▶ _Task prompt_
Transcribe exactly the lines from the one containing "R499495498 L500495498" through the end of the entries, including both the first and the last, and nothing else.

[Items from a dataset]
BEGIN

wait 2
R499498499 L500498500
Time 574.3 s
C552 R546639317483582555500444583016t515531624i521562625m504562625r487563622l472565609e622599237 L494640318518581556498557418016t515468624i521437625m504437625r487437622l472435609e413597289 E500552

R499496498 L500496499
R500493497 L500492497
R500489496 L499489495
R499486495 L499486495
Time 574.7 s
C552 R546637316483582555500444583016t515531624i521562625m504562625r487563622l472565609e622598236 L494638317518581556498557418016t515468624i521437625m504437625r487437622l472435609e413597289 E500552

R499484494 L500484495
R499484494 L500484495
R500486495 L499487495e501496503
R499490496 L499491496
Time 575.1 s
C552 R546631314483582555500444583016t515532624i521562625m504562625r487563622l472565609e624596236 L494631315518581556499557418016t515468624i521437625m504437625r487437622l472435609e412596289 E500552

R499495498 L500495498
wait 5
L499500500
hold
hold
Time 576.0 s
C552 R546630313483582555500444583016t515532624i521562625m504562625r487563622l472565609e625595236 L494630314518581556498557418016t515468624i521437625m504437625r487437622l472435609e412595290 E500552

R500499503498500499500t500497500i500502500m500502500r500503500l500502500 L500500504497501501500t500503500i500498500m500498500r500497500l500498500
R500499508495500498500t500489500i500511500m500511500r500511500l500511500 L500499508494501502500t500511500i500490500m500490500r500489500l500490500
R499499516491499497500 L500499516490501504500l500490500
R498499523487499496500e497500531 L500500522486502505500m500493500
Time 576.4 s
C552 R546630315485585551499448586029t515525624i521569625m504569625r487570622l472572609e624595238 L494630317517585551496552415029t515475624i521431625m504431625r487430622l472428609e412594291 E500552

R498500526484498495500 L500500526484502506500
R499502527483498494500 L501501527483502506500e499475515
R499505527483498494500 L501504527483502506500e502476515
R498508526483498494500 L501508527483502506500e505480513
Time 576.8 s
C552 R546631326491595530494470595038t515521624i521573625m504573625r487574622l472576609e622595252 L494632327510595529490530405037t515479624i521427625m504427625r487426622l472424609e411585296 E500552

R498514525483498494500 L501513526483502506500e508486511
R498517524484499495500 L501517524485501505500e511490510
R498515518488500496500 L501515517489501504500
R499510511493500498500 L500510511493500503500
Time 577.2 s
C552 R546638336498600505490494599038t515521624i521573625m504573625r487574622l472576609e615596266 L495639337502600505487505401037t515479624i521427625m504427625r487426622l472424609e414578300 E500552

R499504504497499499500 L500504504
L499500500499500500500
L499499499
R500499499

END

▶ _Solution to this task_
R499495498 L500495498
wait 5
L499500500
hold
hold
Time 576.0 s
C552 R546630313483582555500444583016t515532624i521562625m504562625r487563622l472565609e625595236 L494630314518581556498557418016t515468624i521437625m504437625r487437622l472435609e412595290 E500552

R500499503498500499500t500497500i500502500m500502500r500503500l500502500 L500500504497501501500t500503500i500498500m500498500r500497500l500498500
R500499508495500498500t500489500i500511500m500511500r500511500l500511500 L500499508494501502500t500511500i500490500m500490500r500489500l500490500
R499499516491499497500 L500499516490501504500l500490500
R498499523487499496500e497500531 L500500522486502505500m500493500
Time 576.4 s
C552 R546630315485585551499448586029t515525624i521569625m504569625r487570622l472572609e624595238 L494630317517585551496552415029t515475624i521431625m504431625r487430622l472428609e412594291 E500552

R498500526484498495500 L500500526484502506500
R499502527483498494500 L501501527483502506500e499475515
R499505527483498494500 L501504527483502506500e502476515
R498508526483498494500 L501508527483502506500e505480513
Time 576.8 s
C552 R546631326491595530494470595038t515521624i521573625m504573625r487574622l472576609e622595252 L494632327510595529490530405037t515479624i521427625m504427625r487426622l472424609e411585296 E500552

R498514525483498494500 L501513526483502506500e508486511
R498517524484499495500 L501517524485501505500e511490510
R498515518488500496500 L501515517489501504500
R499510511493500498500 L500510511493500503500
Time 577.2 s
C552 R546638336498600505490494599038t515521624i521573625m504573625r487574622l472576609e615596266 L495639337502600505487505401037t515479624i521427625m504427625r487426622l472424609e414578300 E500552

R499504504497499499500 L500504504
L499500500499500500500
L499499499
R500499499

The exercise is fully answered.